Suppose a sorted array is rotated at some pivot unknown to you beforehand. (i.e., 0 1 2 4 5 6 7 might become 4 5 6 7 0 1 2). How do you find an element in the rotated array efficiently?
At first look, we know that we can do a linear search in O(n) time. But linear search does not need the elements to be sorted in any way.
First, we know that it is a sorted array that’s been rotated. Although we do not know where the rotation pivot is, there is a property we can take advantage of. Here, we make an observation that a rotated array can be classified as two sub-array that is sorted (i.e., 4 5 6 7 0 1 2 consists of two sub-arrays 4 5 6 7 and 0 1 2.
Do not jump to conclusion that we need to first find the location of the pivot and then do binary search on both sub-arrays. Although this can be done in O(lg n) time, this is not necessary and is more complicated.
In fact, we don’t need to know where the pivot is. Look at the middle element (7). Compare it with the left most (4) and right most element (2). The left most element (4) is less than (7). This gives us valuable information — All elements in the bottom half must be in strictly increasing order. Therefore, if the key we are looking for is between 4 and 7, we eliminate the upper half; if not, we eliminate the bottom half.
When left index is greater than right index, we have to stop searching as the key we are finding is not in the array.
Since we reduce the search space by half each time, the complexity must be in the order of O(lg n). It is similar to binary search but is somehow modified for this problem. In fact, this is more general than binary search, as it works for both rotated and non-rotated arrays.

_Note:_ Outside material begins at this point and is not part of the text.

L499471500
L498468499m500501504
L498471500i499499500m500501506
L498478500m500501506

int rotated_binary_search(int A[], int N, int key) {
int L = 0;
int R = N - 1;
while (L <= R) {
// Avoid overflow, same as M=(L+R)/2
int M = L + ((R - L) / 2);
if (A[M] == key) return M;
// the bottom half is sorted
if (A[L] <= A[M]) {
if (A[L] <= key && key < A[M])
R = M - 1;
else
L = M + 1;
}
// the upper half is sorted
else {
if (A[M] < key && key <= A[R])
L = M + 1;
else
R = M - 1;
}
}
return -1;
}